В комнату вошел Святов.
– Иди, Аня, организуй чай. Пить хочется. Чувствуешь себя как? – спросил он у Вахова, садясь напротив, когда Айна вышла. – Здоров?
– Если не пью и придерживаюсь диеты, то ничего, жить можно.
– А я здоров, как бык. – Федор засмеялся, похлопал себя по широкой груди. – Без железного здоровья мою должность не потянешь. Анюта, знаешь, долго не хотела за меня идти, – внезапно без перехода сказал он. – Да незачем об этом говорить. Прошло и быльем поросло. Пойдем, выпьем еще по одной.
Они вышли в гостиную и снова сели за стол. Святов встал.
– Вот что, друзья, – сказал он, поднимая бокал. – Выпьем за Анюту. Кто не выпьет – тот мне не товарищ. Она мне как звезда. Как голубая звезда светит.
И выпив залпом, подошел к жене, поцеловал в губы, попросил:
– Спой, Аня, свою латышскую. – И не дожидаясь, стал напевать сам:
Пусть в кабаке звенят монеты,
Пусть в углях глаз огонь страстей.
А мне побольше звонких песен.
А мне стаканы да полней.
– Пожалуйста, на улице снег пошел, – сообщила жена Жени Буркина. – Золотая осень, прекрасная пора, очей очарованье. Пять градусов мороза.

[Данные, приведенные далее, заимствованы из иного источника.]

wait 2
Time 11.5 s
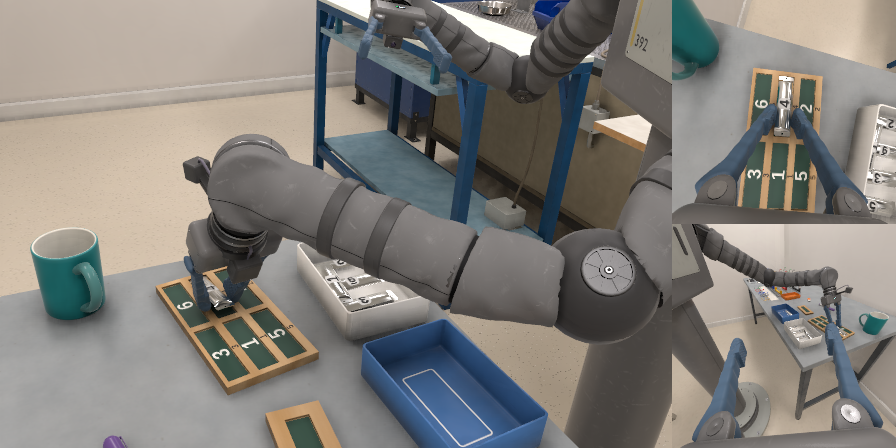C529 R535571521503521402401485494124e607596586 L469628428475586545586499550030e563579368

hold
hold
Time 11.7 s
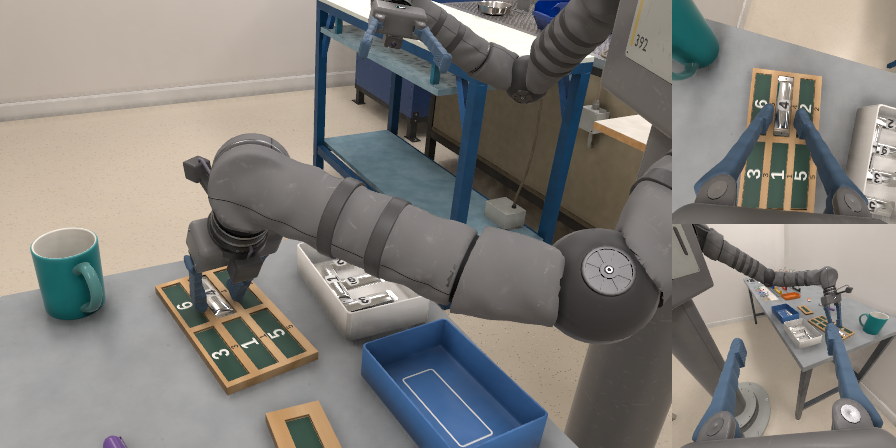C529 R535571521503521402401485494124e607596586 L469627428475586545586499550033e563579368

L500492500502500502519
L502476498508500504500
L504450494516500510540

– А в Одессе тепло, на Приморском бульваре играет музыка, сотни гуляющих, цветы продают, разноцветные фонарики светят, – мечтательно сказал Емцов. – Люблю Одессу, прекрасный город.

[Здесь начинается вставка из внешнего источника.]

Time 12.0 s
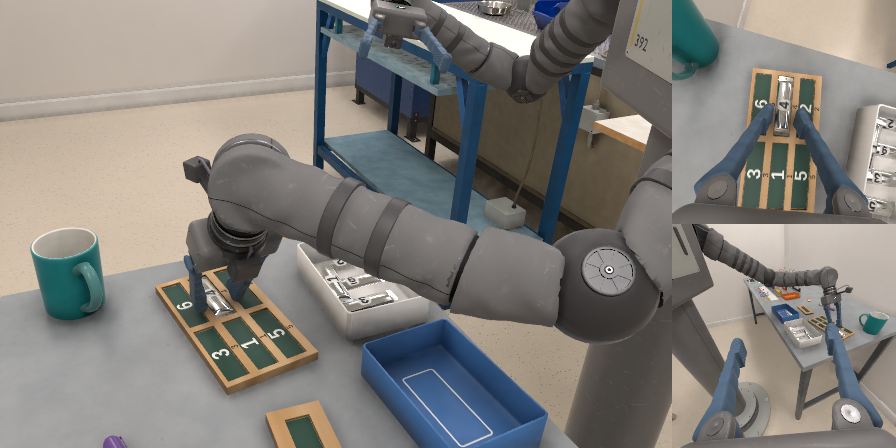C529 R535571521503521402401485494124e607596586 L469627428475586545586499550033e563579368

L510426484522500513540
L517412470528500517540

– Женька, хочу в Одессу, – шутливо заныла учительница. – Хочу на Приморский бульвар.
– Я все думаю о нашем сегодняшнем споре, – негромко сказал Вахов, и все умолкли. – Человек соткан из противоречий. Но он обязательно должен найти свое главное призвание в жизни. Только оно даст ему ощущение душевной полноты, радости, удовлетворения.
– Философ ты, Том-найденыш, – сказал Святов. – Нам об этом думать некогда. Служить нужно.
– Вы, северяне, завидуете, что я живу в Одессе, – продолжал Вахов. – Но разве это главное? Вот скажи ты, замученный службой, походами, учениями, часто оторванный от семьи – ты поменялся бы со мной? – спросил он у Святова. – Только честно, как на духу.
– Что ты пристал ко мне? – Федор растерянно посмотрел на сидящих за столом.
– Я спрашиваю тебя. Для меня это важно.
Федор налил в стакан минеральной воды, выпил.
– Видишь ли, я не пример. Я тюменский, жары не люблю. Мне везде хорошо, лишь бы Анюта была рядом.
Он явно уклонялся от прямого ответа.
– Виляешь, адмирал, – резко сказал Том. От выпитого вина слегка кружилась голова. – Ручаюсь, что не станешь меняться. Потому что службу любишь и море тоже. И лиши тебя этого – в самом прекрасном месте зачахнешь. Будешь игрушечные кораблики по реке пускать.
И снова, как недавно, за столом вспыхнул спор.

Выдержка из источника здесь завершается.